Guest Blog: Jo Ann Mason

Book Review:

A Fool’s Tale by Nicole Galland

A Fool’s Tale is an extraordinary mix of real life history and romantic fiction set in the tumultuous world of 10th century Wales. Themes of loyalty, betrayal and survival are the driving force behind this spellbound telling of the trials and tribulations of Gwirion (Gir-EE-on), King Maelgwin’s (Mile- gwin) fool and the uncommon yet very powerful relationship between them. The two men are inseparable, bound together since childhood by extenuating circumstances, and are almost never without the other. But when the King marries young Isabel, in hopes to form an alliance with his long-standing Norman rival Roger Mortimer, that bond is tested beyond its limits. In no time Gwirion becomes caught in the middle of a perilous love triangle that puts all three lives in danger.

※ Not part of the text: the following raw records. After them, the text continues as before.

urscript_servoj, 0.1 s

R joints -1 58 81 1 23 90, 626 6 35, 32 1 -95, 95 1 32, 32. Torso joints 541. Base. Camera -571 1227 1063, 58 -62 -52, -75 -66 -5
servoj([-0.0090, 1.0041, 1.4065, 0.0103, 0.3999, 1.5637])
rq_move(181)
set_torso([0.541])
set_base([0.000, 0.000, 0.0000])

Isabel knew beyond a doubt that when she was allowed to marry it would be for political purposes. However, in her the back of her mind was the wish for the kind of romance she read about Chretien de Troyes’s Lancelot and the Round Table. King Maelgwin is young and handsome and for a brief moment a spark of hope for a happy marriage blossoms in her mind until she sees how much more Gwirion means to the King than she does. She struggles to fit in to the Welsh culture, which her maid servant Adele calls barbaric. Though the King consistently urges her to learn to like Gwirion the bitterness between her and the Fool grows daily. Her relationship with the King, his habit of inviting his serving girls to his chambers, Gwirion’s constant immodest and offensive foolery and her inability to produce an heir after a horrific miscarriage all take their toll on her. Until she and Gwirion are imprisoned together by one of the King’s disloyal allies.

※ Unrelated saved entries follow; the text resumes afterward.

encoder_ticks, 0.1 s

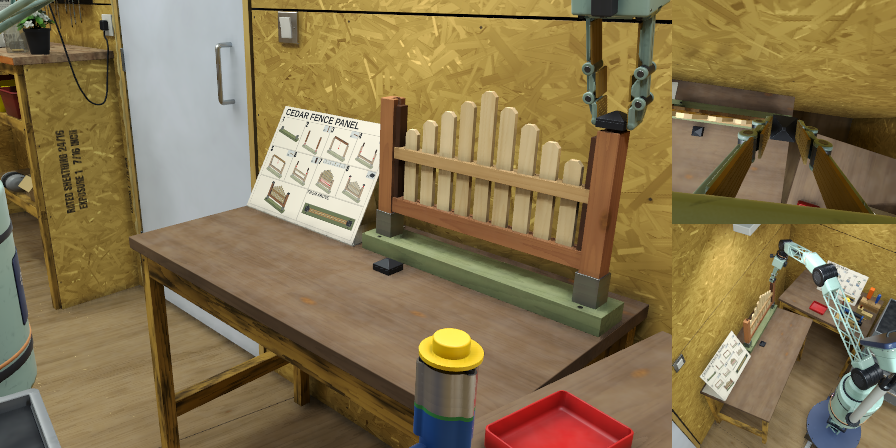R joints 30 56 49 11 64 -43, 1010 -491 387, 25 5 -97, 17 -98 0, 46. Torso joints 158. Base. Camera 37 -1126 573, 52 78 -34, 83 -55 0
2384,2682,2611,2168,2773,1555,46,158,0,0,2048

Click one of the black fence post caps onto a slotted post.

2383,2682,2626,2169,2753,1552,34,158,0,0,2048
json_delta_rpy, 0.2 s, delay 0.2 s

King Maelgwin is handsome, brave and bold as a king should be. However, he is manipulative, selfish and quite often over indulgent when it comes to Gwirion. To the King Isabel is nothing more than a political tool, one he must pacify yet control to get what he needs. Most of the time he treats her like a child that he doesn’t really want but must tolerate. He encourages Gwirion to torment the Queen with his distasteful behavior. He, himself, torments her with backhanded comments about her being a Mortimer, belittling her ability to rule in his place and his nightly affairs with Madrun, one of the kitchen girls. Maelgwin is at times cold and exceedingly cruel yet at times you find yourself completely taken in by his charm.

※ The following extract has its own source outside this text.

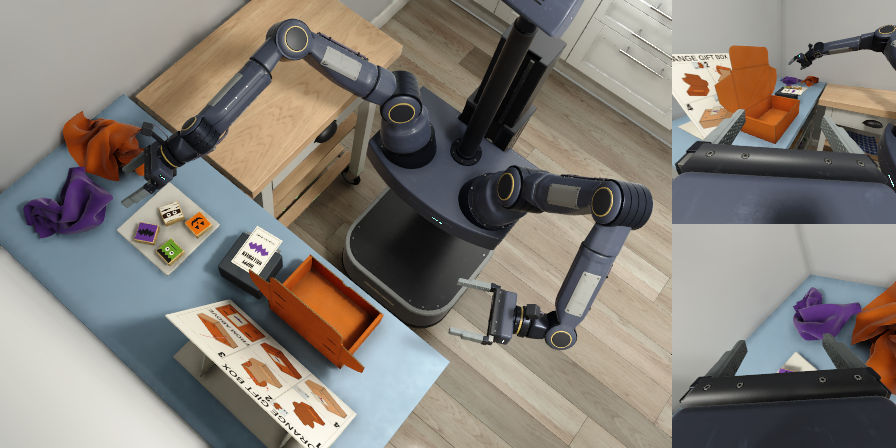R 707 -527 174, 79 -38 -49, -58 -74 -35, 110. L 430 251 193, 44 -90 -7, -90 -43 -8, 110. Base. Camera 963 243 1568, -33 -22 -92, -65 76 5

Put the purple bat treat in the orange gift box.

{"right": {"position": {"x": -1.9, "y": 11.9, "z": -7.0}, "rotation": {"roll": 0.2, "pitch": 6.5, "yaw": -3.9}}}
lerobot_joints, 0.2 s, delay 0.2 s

Gwirion is an orphan and due to events that happened in their childhood he is beholding to Maelgwin for eternity and the King never ceases to remind him of this. He is an accomplished harpist which is the one good quality that Isabel allows him, in the beginning. He, along with his friend Corr, a midget, commits horrendously inappropriate pranks in public, often humiliating visiting lords, especially Isabel’s relatives. Although he comes and goes throughout the castle and the village as he pleases, he belongs to the King and there is nothing he can do in the way of living his own life without Maelgwin’s permission.

This story is a must read for historical romance lovers. The characters will make laugh and cry and become infuriated throughout the book. Ms. Galland provides you with a pronunciation guide for the Welsh language. But it won’t take long to acclimate your tongue to the names of these delightful characters.